А вот это была чистая правда. Антонов гнал ее уже полтора километра, а при ее весе и комплекции кроссы по пересеченной местности противопоказаны. Несчастные, страдающие ожирением, должны сидеть дома, есть пирожные и жаловаться на скверную наследственность, а не форсировать болота и продираться сквозь чащи. Но ни сидеть, ни стоять, ни хотя бы просто перейти на шаг Антонов ей не позволил.
Добравшись примерно до середины болотца, Темногорская рухнула лицом вниз и шумно завозилась, силясь встать на ноги. Когда она подняла перепачканную грязью и тиной голову, Антонов выстрелил в воду перед ее лицом.
Истошно вопя, Темногорская преодолела еще несколько метров на четвереньках. За ней оставался черный, пузырящийся, дурно пахнущий след.
Поднеся ко рту отключенный телефон, Антонов взволнованно произнес:
— Внимание, внимание! Она завела меня в топь. Преследование продолжать невозможно, сильно засасывает. Высылайте вертолет, высылайте вертолет. Как слышите?

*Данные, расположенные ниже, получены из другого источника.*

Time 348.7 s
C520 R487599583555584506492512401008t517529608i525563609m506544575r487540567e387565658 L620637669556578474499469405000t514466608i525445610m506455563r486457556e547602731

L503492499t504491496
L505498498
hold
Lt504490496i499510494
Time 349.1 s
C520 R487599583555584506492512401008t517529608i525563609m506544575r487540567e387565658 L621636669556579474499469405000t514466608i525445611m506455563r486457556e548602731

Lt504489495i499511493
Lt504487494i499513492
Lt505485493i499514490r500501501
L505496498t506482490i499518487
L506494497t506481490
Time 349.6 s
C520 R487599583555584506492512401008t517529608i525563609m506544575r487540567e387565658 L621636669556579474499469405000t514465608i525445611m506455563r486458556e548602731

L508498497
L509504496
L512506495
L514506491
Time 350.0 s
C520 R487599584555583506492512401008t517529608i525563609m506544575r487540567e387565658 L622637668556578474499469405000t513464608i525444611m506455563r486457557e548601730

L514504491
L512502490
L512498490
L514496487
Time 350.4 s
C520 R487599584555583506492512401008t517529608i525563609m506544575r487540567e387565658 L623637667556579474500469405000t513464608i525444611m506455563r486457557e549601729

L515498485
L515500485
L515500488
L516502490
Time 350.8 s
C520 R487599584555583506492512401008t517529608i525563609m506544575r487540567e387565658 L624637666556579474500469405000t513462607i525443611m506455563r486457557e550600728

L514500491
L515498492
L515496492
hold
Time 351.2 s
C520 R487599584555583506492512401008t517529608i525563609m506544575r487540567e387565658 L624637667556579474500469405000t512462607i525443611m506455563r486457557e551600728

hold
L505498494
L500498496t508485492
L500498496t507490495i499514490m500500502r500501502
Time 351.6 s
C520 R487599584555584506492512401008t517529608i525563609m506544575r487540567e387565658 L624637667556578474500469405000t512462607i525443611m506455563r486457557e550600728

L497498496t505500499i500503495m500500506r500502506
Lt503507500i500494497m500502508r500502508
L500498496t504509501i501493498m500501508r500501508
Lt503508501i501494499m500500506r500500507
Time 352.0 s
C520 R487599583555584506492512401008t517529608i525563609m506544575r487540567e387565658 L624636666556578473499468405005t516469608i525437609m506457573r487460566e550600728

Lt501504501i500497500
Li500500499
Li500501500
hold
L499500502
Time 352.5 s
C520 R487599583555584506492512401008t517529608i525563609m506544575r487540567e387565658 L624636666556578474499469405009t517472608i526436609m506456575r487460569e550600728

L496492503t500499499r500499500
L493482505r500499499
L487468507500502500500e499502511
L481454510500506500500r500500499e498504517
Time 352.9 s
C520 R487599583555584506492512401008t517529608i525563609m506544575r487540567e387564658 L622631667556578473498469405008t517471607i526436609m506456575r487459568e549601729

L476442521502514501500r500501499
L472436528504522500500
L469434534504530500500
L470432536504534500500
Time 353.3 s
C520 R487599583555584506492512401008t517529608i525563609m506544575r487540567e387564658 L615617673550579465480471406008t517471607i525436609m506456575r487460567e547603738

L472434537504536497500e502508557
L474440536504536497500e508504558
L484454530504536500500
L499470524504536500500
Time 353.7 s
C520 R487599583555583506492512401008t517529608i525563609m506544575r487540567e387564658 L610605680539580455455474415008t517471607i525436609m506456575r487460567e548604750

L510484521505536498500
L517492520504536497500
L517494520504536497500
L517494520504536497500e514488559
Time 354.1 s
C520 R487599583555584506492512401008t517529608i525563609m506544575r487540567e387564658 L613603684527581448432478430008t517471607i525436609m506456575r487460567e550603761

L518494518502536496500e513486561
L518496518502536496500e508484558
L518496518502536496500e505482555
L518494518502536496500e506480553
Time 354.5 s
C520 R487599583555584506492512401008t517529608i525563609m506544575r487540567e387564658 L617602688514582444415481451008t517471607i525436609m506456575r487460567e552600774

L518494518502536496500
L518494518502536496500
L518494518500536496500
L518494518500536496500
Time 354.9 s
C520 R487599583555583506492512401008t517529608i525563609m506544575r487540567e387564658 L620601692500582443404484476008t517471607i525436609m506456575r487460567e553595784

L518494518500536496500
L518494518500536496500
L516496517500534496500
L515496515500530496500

Что касается Темногорской, то она услышала. Яростно раскачиваясь из стороны в сторону и расставив руки, как эквилибрист, она сделала три или четыре шага вперед, после чего то ли упала на колени, то ли провалилась по пояс.
— Приплыла, — сказал ей Антонов, остановившийся на краю болота.
— А-а-а! А-а-а!
Вопя, как резанная, Темногорская продвинулась на метр, максимум на полтора, и тут силы покинули ее окончательно. Снова упав лицом в грязь, она возилась там, как смертельно раненый зверь. Подняться ей было не суждено. То ли захлебнулась, то ли сердце не выдержало — Антонова это абсолютно не волновало.
Он простоял на берегу еще минут пять, пока не стало совершенно очевидно, что Темногорской пришел конец. Абсолютно неподвижная, в мокром камуфляже, она сливалась с грязью, которую взбаламутила вокруг себя. Над ней вился рой гнуса, похожий на дым.
Доплюнуть до нее не сумел бы даже рекордсмен Книги Гиннесса, но Антонов все же попытался. Потом сел на траву, уставился на мобильник и стал вспоминать номер телефона той самой брюнетки, свидание с которой сорвалось в позапрошлый уик-энд.
Что он скажет ей? Да ничего особенного. Мол, завтра буду дома, собираюсь взять два дня отгулов. Приезжай, мол. У меня шампанское вторую неделю в морозилке охлаждается, как бы не выдохлось. Уже выдохлось? Что ж, тем лучше. Ну его к лешему, этот «Дом Периньон».
Нам подавай что-нибудь покрепче. Погорячее. Пожестче. Мы родом из России, или как?